Jatobá I 2019

Fotografia e Video

Este é um trabalho sobre uma cidade inventada, sobre gestos inacabados, uma piscina de
quintal de água parada e um canto baixinho e triste; canção antiga de samba. Dois leões e um
dinossauro de resina guardam os portões desta ficção que invento em uma tentativa de me
relacionar com uma terra onde tudo finda.
Território matriarcal governado por mulheres flutuando no tempo de suas próprias ficções,
uma dose de campari com pedras grandes de gelo e duas rodelas de limão.
História de amor que deu errado.
Alteridade é uma palavra muito forte. Talvez seja impossível ir de encontro ao outro com
tanta convicção.

Esta cidade não tem nome, mas pode-se afirmar que é um lugar quente, esturricado, onde a
chuva chega pontualmente as seis da tarde e não existe sombra ou vento.
Houve um grande incêndio certa vez, as pessoas saíram as ruas para comemorar a paisagem
finalmente alterada, destruída. Todos enlouqueceram, mas era bonito de se ver.

O famoso incêndio virou pintura.

Realizo expedições esporádicas a este território sem nome, inventando um espaço de espera e
falsa calmaria, onde o único relógio existente habita a sala escura de uma casa amadeirada.
Relógio de corda, que insistentemente toca as 12 badaladas desde que se conhece por relógio -
insistindo em uma atividade obsoleta.
Algo está errado mas ninguém consegue explicar o que é.

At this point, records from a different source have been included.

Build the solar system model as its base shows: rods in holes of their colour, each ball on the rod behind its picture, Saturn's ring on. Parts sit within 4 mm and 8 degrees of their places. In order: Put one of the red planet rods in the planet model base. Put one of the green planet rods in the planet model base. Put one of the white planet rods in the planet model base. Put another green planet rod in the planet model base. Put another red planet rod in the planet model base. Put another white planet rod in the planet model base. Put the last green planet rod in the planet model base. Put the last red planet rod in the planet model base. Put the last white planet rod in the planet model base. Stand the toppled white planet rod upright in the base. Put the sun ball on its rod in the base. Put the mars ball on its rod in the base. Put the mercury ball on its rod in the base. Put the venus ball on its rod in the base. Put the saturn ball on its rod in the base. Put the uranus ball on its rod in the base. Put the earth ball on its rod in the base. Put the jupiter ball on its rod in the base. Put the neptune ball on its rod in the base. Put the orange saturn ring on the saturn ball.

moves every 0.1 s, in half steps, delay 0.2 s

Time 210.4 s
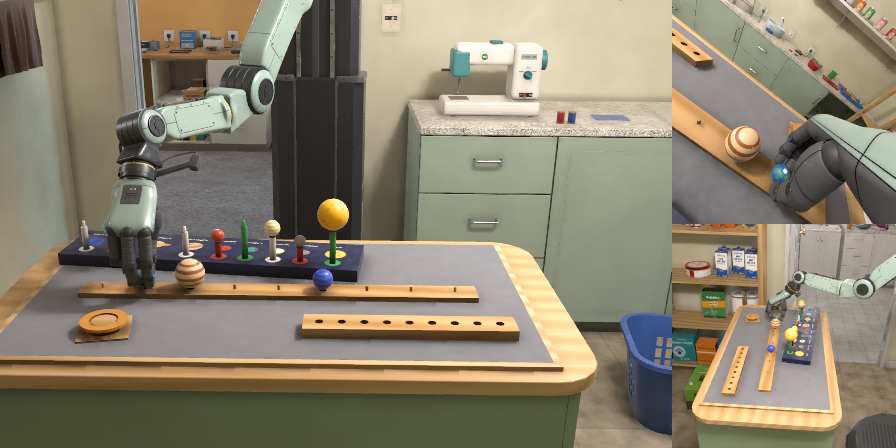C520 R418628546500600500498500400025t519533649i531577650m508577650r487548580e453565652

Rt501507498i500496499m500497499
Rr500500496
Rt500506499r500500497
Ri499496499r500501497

Ano passado aconteceu o primeiro velório na cidade sem nome. Morrer e desaparecer são
coisas diferentes. Quando a gente morre, vira uma outra coisa, quando a gente desaparece, a
memória perde seu próprio mecanismo de ressignificação . Nunca havia-se visto gente viva até
então morrer. Foi um evento, burburinho. Parecia impossível, a atividade de morrer.

O corpo é um casco mesmo. Loucura da nossa cabeça.

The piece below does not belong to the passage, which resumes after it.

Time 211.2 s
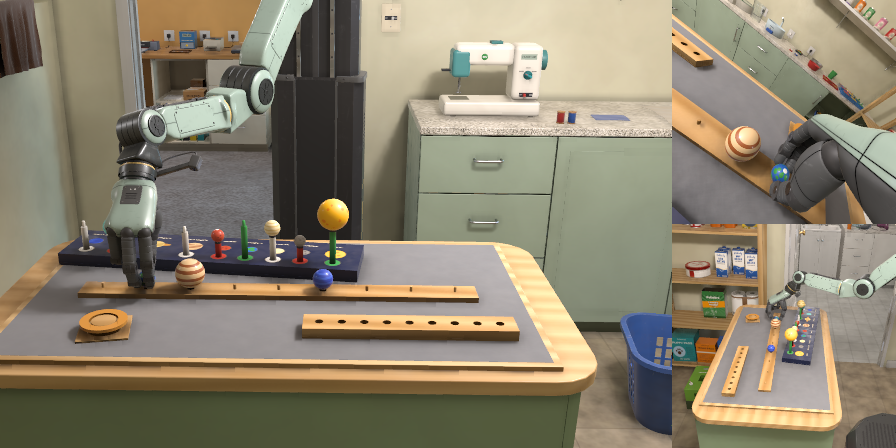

É importante sempre ressignificar a memória que resta, mesmo que esta vire mentira. Mentira e
ficção também são palavras distintas. As palavras estão morrendo, a fotografia não dá mais conta
de suas próprias verdades.

Os mortos dançam a última canção da festa, em um grande salão cheio de confetes.

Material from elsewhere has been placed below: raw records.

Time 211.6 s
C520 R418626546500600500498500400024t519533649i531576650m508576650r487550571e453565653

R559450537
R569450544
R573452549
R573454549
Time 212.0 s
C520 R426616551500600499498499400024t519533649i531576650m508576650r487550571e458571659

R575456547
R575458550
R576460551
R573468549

This is a work about an invented city, about unfinished gestures, a backyard with a pool and a low, sad music; an old samba song. Two lions and a resin dinosaur guard the gates of this fiction that I invent in an attempt to relate to a land where everything ends.
Matriarchal territory ruled by women floating in a time of their own fictions, a dose of campari on the rocks and two slices of lemon. Love story that went wrong.
Alterity is a very strong word. It may be impossible to go into the other with such a conviction.

This city has no name, but it can be said that it is a hot, sturdy place, where the rain arrives punctually at six in the afternoon and there is no shade or sign of wind. There was a big fire once. People went out to celebrate the altered, destroyed landscape. Everyone went crazy, but it was beautiful to see.

The famous fire turned into paint.

Last year the first funeral was held in the unnamed city. Dying and disappearing are two different things. When you die, you become something else, when you disappear, the memory loses its own mechanism of resignification. People had never died before. It was an event, a buzz. It just seemed impossible: the activity of dying.

The body is a cocoon. Madness in our head.

It is important to always re-signify the memory that remains, even if it becomes a lie. Lie and fiction are also different words. Words are dying, photography no longer handle it own truths.

The dead dance the last song of the party, in a large saloon full of confetti.